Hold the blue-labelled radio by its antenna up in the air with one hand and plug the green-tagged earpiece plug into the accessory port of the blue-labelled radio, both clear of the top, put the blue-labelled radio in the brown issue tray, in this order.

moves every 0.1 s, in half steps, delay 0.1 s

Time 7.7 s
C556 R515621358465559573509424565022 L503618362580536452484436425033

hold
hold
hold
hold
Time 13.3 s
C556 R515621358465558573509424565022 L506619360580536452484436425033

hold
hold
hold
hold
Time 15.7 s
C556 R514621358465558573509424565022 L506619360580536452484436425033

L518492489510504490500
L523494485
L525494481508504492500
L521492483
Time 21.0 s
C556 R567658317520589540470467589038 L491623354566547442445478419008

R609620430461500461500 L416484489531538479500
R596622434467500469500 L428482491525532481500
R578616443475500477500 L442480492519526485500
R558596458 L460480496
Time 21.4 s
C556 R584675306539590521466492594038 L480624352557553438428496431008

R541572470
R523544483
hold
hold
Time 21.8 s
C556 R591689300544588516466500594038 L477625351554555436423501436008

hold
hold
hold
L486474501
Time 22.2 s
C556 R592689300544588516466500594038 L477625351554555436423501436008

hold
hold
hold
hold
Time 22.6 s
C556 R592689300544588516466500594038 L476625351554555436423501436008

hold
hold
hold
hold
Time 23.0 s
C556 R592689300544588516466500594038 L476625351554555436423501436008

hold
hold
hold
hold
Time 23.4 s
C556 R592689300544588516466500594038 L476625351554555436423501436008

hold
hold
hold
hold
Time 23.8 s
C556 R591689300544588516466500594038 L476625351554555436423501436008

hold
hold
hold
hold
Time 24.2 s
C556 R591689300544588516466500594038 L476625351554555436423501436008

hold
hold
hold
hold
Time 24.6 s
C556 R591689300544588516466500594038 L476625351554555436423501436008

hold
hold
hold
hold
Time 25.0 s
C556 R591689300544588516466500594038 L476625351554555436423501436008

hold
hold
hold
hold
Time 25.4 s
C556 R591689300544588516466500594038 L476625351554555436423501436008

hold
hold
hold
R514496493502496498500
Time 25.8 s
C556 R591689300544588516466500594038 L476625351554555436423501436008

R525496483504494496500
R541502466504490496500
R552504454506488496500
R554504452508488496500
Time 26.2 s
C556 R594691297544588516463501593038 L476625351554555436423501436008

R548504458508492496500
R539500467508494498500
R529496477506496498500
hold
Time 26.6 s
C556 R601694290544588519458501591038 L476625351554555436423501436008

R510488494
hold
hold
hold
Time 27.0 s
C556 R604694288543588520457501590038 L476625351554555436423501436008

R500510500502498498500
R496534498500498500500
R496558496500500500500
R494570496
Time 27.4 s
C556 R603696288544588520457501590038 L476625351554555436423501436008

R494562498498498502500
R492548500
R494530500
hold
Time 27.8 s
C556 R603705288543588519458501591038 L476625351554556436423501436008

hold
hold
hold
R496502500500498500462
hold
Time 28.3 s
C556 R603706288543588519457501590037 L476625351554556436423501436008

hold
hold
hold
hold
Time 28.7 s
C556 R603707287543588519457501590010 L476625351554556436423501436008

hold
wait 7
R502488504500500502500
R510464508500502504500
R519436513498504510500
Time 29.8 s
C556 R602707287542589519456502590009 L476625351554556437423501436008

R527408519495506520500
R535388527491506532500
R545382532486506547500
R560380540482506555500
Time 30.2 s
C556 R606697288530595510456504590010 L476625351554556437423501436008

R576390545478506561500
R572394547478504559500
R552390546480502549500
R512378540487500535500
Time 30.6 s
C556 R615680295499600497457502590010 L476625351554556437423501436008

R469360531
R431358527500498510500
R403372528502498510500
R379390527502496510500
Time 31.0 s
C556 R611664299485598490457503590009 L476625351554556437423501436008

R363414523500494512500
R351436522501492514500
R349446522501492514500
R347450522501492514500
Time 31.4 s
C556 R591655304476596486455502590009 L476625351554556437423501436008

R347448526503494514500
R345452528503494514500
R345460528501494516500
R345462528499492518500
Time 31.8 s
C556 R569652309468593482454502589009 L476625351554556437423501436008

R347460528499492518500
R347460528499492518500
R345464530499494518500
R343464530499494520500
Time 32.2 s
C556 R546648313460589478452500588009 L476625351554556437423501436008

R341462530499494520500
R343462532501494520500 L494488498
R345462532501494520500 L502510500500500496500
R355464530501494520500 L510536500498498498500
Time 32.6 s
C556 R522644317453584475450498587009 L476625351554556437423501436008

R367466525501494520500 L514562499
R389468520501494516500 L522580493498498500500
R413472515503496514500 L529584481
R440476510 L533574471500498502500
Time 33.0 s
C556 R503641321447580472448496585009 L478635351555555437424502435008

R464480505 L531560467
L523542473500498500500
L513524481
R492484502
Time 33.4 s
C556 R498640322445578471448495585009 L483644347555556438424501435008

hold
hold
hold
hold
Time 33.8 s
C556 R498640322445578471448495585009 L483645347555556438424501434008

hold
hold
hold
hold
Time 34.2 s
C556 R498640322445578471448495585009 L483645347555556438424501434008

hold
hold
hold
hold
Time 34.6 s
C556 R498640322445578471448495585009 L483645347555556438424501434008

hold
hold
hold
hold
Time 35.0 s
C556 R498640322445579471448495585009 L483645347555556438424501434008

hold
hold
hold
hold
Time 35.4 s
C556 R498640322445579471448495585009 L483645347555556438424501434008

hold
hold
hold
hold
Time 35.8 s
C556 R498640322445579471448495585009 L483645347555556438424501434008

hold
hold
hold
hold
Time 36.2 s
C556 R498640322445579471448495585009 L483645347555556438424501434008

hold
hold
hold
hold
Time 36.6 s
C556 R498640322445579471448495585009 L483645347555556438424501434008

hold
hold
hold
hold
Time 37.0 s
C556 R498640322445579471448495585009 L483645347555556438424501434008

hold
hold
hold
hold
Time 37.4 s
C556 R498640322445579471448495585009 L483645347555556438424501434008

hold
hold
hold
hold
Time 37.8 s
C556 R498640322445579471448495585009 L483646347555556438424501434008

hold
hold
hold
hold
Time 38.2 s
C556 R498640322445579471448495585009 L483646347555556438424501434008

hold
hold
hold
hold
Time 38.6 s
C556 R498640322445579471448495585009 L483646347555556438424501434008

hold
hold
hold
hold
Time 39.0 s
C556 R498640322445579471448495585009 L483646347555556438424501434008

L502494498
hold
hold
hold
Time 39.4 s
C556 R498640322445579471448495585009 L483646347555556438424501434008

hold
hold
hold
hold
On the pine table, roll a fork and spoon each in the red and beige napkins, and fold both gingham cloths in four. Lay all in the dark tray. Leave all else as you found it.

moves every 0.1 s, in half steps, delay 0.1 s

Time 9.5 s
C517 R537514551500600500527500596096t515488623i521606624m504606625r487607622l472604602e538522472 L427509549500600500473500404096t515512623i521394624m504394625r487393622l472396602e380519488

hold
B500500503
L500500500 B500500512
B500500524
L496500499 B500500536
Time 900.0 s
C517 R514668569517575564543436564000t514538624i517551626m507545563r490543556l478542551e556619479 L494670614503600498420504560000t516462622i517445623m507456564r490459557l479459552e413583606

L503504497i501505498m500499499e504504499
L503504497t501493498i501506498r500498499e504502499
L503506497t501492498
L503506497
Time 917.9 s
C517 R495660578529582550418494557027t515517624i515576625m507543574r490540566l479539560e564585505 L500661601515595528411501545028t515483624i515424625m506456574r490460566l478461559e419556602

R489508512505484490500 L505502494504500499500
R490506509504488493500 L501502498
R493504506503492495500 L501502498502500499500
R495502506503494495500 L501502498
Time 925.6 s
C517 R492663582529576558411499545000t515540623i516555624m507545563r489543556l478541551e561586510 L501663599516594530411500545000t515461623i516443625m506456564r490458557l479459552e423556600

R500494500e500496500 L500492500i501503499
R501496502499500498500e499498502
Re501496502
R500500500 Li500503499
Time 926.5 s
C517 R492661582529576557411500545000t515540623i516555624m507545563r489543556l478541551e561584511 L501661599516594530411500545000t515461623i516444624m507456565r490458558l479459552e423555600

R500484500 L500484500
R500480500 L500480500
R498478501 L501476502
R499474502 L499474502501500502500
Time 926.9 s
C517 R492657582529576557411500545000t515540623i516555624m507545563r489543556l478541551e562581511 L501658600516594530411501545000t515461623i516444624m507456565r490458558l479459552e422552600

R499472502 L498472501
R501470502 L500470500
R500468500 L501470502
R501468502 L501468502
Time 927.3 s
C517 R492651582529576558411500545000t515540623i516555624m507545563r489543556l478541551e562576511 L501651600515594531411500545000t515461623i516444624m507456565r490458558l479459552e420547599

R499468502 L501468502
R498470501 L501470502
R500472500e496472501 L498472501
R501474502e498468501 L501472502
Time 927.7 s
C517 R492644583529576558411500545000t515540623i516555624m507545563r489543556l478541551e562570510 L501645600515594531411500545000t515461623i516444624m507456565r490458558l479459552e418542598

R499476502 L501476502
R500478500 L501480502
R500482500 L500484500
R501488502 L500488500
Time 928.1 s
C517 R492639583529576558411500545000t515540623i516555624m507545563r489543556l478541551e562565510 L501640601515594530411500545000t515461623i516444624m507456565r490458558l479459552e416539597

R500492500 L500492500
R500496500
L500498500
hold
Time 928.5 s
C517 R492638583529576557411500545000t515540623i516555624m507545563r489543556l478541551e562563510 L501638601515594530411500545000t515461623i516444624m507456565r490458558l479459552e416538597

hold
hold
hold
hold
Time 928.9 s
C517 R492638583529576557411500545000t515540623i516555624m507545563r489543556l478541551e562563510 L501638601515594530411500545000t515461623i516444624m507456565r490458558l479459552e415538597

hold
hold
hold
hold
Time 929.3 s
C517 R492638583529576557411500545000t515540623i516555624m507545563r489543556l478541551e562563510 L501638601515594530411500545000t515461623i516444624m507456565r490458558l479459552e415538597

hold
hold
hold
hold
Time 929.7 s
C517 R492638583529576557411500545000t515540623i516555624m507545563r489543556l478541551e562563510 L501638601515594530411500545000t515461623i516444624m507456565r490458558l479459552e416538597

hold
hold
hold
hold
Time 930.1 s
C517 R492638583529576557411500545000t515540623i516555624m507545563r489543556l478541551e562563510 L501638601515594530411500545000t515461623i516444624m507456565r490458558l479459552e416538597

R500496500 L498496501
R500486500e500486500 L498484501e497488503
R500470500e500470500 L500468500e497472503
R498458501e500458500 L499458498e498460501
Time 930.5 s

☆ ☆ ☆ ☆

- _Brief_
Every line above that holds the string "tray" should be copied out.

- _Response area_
Hold the blue-labelled radio by its antenna up in the air with one hand and plug the green-tagged earpiece plug into the accessory port of the blue-labelled radio, both clear of the top, put the blue-labelled radio in the brown issue tray, in this order.
On the pine table, roll a fork and spoon each in the red and beige napkins, and fold both gingham cloths in four. Lay all in the dark tray. Leave all else as you found it.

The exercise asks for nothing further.